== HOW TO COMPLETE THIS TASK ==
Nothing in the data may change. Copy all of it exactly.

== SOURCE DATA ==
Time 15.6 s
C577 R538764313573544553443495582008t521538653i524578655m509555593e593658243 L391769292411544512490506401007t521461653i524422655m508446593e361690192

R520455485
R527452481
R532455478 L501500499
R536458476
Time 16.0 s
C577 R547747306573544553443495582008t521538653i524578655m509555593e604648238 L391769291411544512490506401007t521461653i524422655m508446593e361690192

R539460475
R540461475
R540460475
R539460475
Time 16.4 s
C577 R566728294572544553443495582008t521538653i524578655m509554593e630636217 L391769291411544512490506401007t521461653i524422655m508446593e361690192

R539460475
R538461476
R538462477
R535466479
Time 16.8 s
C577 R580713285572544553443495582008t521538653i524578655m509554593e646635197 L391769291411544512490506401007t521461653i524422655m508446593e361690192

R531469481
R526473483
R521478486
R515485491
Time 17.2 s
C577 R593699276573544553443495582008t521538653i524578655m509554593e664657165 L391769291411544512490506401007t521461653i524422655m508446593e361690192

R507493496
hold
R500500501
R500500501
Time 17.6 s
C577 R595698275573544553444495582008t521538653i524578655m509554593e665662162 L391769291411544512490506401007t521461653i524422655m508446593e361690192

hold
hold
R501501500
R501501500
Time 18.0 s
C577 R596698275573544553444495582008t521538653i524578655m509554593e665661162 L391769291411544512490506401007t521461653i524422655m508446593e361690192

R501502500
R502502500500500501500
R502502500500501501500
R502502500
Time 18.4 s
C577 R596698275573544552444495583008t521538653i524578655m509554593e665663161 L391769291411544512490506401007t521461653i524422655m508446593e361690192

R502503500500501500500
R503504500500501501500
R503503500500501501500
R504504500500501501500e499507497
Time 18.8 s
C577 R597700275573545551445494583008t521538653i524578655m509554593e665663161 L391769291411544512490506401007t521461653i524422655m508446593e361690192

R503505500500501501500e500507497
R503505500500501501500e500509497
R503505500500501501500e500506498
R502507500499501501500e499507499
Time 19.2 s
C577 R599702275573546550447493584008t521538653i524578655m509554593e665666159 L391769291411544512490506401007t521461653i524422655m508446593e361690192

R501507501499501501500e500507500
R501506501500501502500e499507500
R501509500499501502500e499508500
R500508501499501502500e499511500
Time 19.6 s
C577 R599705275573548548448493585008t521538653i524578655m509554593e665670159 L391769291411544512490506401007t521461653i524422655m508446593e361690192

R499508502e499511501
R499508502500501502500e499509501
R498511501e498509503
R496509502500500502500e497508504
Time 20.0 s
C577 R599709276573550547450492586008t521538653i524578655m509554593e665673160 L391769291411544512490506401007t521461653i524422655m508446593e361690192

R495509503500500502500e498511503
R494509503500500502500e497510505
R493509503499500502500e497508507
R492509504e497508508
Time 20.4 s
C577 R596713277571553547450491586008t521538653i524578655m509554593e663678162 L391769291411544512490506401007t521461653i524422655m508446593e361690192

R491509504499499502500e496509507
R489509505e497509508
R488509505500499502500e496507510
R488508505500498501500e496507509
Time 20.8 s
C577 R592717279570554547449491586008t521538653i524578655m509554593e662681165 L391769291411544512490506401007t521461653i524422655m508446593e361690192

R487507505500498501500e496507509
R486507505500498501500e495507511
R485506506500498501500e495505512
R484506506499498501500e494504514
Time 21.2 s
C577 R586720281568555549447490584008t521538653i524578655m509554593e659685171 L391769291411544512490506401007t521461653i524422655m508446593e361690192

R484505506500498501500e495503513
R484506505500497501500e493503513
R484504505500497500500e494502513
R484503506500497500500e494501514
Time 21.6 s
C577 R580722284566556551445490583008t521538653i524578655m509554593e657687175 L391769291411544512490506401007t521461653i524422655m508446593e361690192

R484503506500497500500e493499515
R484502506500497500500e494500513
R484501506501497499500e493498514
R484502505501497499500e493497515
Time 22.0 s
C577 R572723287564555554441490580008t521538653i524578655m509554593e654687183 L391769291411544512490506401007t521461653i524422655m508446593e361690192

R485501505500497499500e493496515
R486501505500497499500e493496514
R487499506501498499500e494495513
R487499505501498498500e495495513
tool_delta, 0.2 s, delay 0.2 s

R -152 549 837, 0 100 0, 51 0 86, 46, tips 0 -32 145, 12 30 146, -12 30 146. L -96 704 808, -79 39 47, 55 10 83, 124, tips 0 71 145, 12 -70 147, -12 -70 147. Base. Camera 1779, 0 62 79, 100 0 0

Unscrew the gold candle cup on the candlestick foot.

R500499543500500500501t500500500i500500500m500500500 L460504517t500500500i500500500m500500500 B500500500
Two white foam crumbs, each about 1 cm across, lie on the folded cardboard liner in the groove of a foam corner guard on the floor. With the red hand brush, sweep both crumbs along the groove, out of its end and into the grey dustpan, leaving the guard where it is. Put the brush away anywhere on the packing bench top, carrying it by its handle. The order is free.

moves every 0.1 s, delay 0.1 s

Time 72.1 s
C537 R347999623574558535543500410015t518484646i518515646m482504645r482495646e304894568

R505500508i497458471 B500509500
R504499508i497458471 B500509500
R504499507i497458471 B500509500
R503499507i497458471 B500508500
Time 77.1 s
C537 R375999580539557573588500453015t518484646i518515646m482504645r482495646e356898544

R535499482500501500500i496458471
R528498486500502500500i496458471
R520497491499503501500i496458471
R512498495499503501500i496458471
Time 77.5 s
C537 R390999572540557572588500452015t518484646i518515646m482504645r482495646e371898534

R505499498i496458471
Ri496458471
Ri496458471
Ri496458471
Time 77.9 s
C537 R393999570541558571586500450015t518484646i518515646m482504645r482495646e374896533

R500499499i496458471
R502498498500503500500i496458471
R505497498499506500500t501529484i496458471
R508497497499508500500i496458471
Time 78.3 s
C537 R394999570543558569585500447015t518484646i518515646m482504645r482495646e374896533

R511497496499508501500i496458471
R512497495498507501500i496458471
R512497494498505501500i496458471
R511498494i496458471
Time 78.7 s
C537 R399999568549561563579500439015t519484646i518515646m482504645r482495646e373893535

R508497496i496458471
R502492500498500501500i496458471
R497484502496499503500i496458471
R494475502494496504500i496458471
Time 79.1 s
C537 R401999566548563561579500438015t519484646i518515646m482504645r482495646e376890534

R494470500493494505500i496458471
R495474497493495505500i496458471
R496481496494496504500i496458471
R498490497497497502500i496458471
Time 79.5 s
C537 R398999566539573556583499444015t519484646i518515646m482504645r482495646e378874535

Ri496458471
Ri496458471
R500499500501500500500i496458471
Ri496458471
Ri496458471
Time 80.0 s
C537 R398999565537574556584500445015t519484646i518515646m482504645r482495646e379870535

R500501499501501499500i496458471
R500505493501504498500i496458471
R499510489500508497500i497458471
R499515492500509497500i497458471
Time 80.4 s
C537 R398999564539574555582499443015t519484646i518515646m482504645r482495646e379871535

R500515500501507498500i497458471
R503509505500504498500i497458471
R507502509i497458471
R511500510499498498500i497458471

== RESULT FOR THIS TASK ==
Time 15.6 s
C577 R538764313573544553443495582008t521538653i524578655m509555593e593658243 L391769292411544512490506401007t521461653i524422655m508446593e361690192

R520455485
R527452481
R532455478 L501500499
R536458476
Time 16.0 s
C577 R547747306573544553443495582008t521538653i524578655m509555593e604648238 L391769291411544512490506401007t521461653i524422655m508446593e361690192

R539460475
R540461475
R540460475
R539460475
Time 16.4 s
C577 R566728294572544553443495582008t521538653i524578655m509554593e630636217 L391769291411544512490506401007t521461653i524422655m508446593e361690192

R539460475
R538461476
R538462477
R535466479
Time 16.8 s
C577 R580713285572544553443495582008t521538653i524578655m509554593e646635197 L391769291411544512490506401007t521461653i524422655m508446593e361690192

R531469481
R526473483
R521478486
R515485491
Time 17.2 s
C577 R593699276573544553443495582008t521538653i524578655m509554593e664657165 L391769291411544512490506401007t521461653i524422655m508446593e361690192

R507493496
hold
R500500501
R500500501
Time 17.6 s
C577 R595698275573544553444495582008t521538653i524578655m509554593e665662162 L391769291411544512490506401007t521461653i524422655m508446593e361690192

hold
hold
R501501500
R501501500
Time 18.0 s
C577 R596698275573544553444495582008t521538653i524578655m509554593e665661162 L391769291411544512490506401007t521461653i524422655m508446593e361690192

R501502500
R502502500500500501500
R502502500500501501500
R502502500
Time 18.4 s
C577 R596698275573544552444495583008t521538653i524578655m509554593e665663161 L391769291411544512490506401007t521461653i524422655m508446593e361690192

R502503500500501500500
R503504500500501501500
R503503500500501501500
R504504500500501501500e499507497
Time 18.8 s
C577 R597700275573545551445494583008t521538653i524578655m509554593e665663161 L391769291411544512490506401007t521461653i524422655m508446593e361690192

R503505500500501501500e500507497
R503505500500501501500e500509497
R503505500500501501500e500506498
R502507500499501501500e499507499
Time 19.2 s
C577 R599702275573546550447493584008t521538653i524578655m509554593e665666159 L391769291411544512490506401007t521461653i524422655m508446593e361690192

R501507501499501501500e500507500
R501506501500501502500e499507500
R501509500499501502500e499508500
R500508501499501502500e499511500
Time 19.6 s
C577 R599705275573548548448493585008t521538653i524578655m509554593e665670159 L391769291411544512490506401007t521461653i524422655m508446593e361690192

R499508502e499511501
R499508502500501502500e499509501
R498511501e498509503
R496509502500500502500e497508504
Time 20.0 s
C577 R599709276573550547450492586008t521538653i524578655m509554593e665673160 L391769291411544512490506401007t521461653i524422655m508446593e361690192

R495509503500500502500e498511503
R494509503500500502500e497510505
R493509503499500502500e497508507
R492509504e497508508
Time 20.4 s
C577 R596713277571553547450491586008t521538653i524578655m509554593e663678162 L391769291411544512490506401007t521461653i524422655m508446593e361690192

R491509504499499502500e496509507
R489509505e497509508
R488509505500499502500e496507510
R488508505500498501500e496507509
Time 20.8 s
C577 R592717279570554547449491586008t521538653i524578655m509554593e662681165 L391769291411544512490506401007t521461653i524422655m508446593e361690192

R487507505500498501500e496507509
R486507505500498501500e495507511
R485506506500498501500e495505512
R484506506499498501500e494504514
Time 21.2 s
C577 R586720281568555549447490584008t521538653i524578655m509554593e659685171 L391769291411544512490506401007t521461653i524422655m508446593e361690192

R484505506500498501500e495503513
R484506505500497501500e493503513
R484504505500497500500e494502513
R484503506500497500500e494501514
Time 21.6 s
C577 R580722284566556551445490583008t521538653i524578655m509554593e657687175 L391769291411544512490506401007t521461653i524422655m508446593e361690192

R484503506500497500500e493499515
R484502506500497500500e494500513
R484501506501497499500e493498514
R484502505501497499500e493497515
Time 22.0 s
C577 R572723287564555554441490580008t521538653i524578655m509554593e654687183 L391769291411544512490506401007t521461653i524422655m508446593e361690192

R485501505500497499500e493496515
R486501505500497499500e493496514
R487499506501498499500e494495513
R487499505501498498500e495495513
tool_delta, 0.2 s, delay 0.2 s

R -152 549 837, 0 100 0, 51 0 86, 46, tips 0 -32 145, 12 30 146, -12 30 146. L -96 704 808, -79 39 47, 55 10 83, 124, tips 0 71 145, 12 -70 147, -12 -70 147. Base. Camera 1779, 0 62 79, 100 0 0

Unscrew the gold candle cup on the candlestick foot.

R500499543500500500501t500500500i500500500m500500500 L460504517t500500500i500500500m500500500 B500500500
Two white foam crumbs, each about 1 cm across, lie on the folded cardboard liner in the groove of a foam corner guard on the floor. With the red hand brush, sweep both crumbs along the groove, out of its end and into the grey dustpan, leaving the guard where it is. Put the brush away anywhere on the packing bench top, carrying it by its handle. The order is free.

moves every 0.1 s, delay 0.1 s

Time 72.1 s
C537 R347999623574558535543500410015t518484646i518515646m482504645r482495646e304894568

R505500508i497458471 B500509500
R504499508i497458471 B500509500
R504499507i497458471 B500509500
R503499507i497458471 B500508500
Time 77.1 s
C537 R375999580539557573588500453015t518484646i518515646m482504645r482495646e356898544

R535499482500501500500i496458471
R528498486500502500500i496458471
R520497491499503501500i496458471
R512498495499503501500i496458471
Time 77.5 s
C537 R390999572540557572588500452015t518484646i518515646m482504645r482495646e371898534

R505499498i496458471
Ri496458471
Ri496458471
Ri496458471
Time 77.9 s
C537 R393999570541558571586500450015t518484646i518515646m482504645r482495646e374896533

R500499499i496458471
R502498498500503500500i496458471
R505497498499506500500t501529484i496458471
R508497497499508500500i496458471
Time 78.3 s
C537 R394999570543558569585500447015t518484646i518515646m482504645r482495646e374896533

R511497496499508501500i496458471
R512497495498507501500i496458471
R512497494498505501500i496458471
R511498494i496458471
Time 78.7 s
C537 R399999568549561563579500439015t519484646i518515646m482504645r482495646e373893535

R508497496i496458471
R502492500498500501500i496458471
R497484502496499503500i496458471
R494475502494496504500i496458471
Time 79.1 s
C537 R401999566548563561579500438015t519484646i518515646m482504645r482495646e376890534

R494470500493494505500i496458471
R495474497493495505500i496458471
R496481496494496504500i496458471
R498490497497497502500i496458471
Time 79.5 s
C537 R398999566539573556583499444015t519484646i518515646m482504645r482495646e378874535

Ri496458471
Ri496458471
R500499500501500500500i496458471
Ri496458471
Ri496458471
Time 80.0 s
C537 R398999565537574556584500445015t519484646i518515646m482504645r482495646e379870535

R500501499501501499500i496458471
R500505493501504498500i496458471
R499510489500508497500i497458471
R499515492500509497500i497458471
Time 80.4 s
C537 R398999564539574555582499443015t519484646i518515646m482504645r482495646e379871535

R500515500501507498500i497458471
R503509505500504498500i497458471
R507502509i497458471
R511500510499498498500i497458471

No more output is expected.